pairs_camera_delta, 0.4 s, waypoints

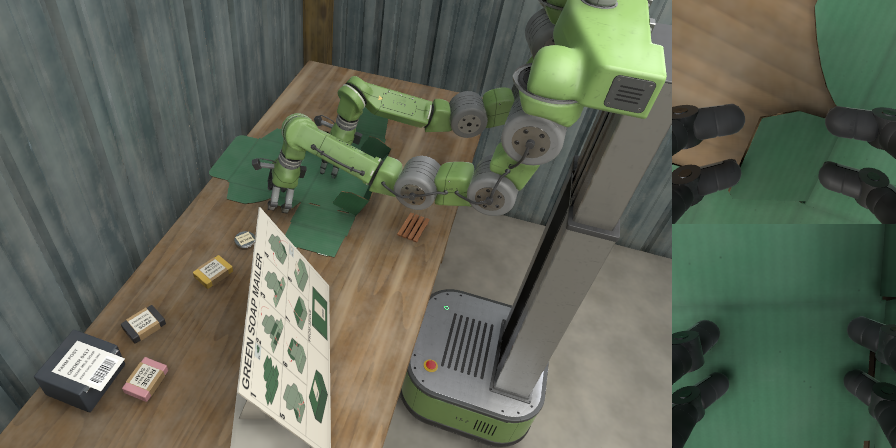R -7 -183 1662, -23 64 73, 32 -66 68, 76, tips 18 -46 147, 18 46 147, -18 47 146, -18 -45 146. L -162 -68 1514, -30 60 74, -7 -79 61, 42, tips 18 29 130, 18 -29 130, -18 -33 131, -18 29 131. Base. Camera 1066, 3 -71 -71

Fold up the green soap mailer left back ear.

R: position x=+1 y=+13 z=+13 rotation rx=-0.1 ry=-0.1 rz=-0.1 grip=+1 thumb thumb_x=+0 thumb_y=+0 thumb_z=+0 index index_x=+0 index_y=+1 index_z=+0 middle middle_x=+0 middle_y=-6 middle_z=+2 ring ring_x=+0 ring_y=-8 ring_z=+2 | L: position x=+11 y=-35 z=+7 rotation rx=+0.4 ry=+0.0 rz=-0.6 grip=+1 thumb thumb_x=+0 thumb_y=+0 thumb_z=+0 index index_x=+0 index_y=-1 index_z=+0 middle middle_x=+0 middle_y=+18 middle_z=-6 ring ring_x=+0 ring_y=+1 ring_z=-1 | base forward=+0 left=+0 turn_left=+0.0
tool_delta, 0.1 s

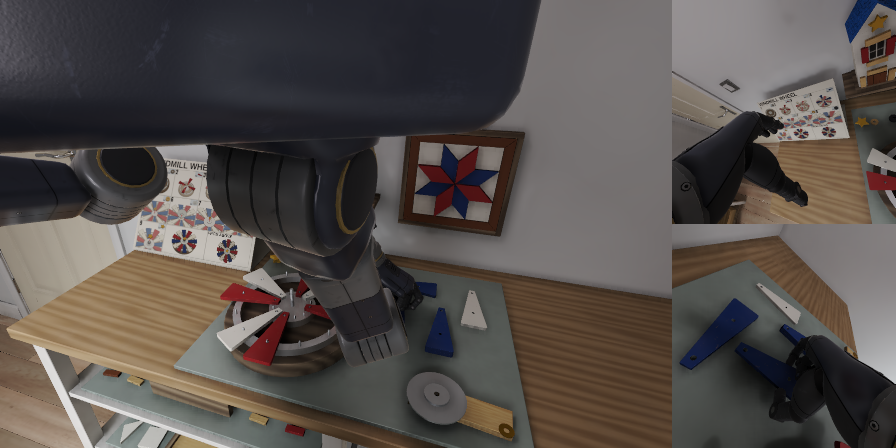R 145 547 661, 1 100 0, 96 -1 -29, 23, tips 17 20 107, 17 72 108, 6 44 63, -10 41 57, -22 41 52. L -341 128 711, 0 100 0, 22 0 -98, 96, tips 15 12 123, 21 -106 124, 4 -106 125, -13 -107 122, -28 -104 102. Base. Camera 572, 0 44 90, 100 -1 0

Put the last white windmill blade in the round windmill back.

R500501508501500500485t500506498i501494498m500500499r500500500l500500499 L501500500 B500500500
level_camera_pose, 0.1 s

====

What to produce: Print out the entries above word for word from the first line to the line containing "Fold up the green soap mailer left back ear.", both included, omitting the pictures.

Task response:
pairs_camera_delta, 0.4 s, waypoints

R -7 -183 1662, -23 64 73, 32 -66 68, 76, tips 18 -46 147, 18 46 147, -18 47 146, -18 -45 146. L -162 -68 1514, -30 60 74, -7 -79 61, 42, tips 18 29 130, 18 -29 130, -18 -33 131, -18 29 131. Base. Camera 1066, 3 -71 -71

Fold up the green soap mailer left back ear.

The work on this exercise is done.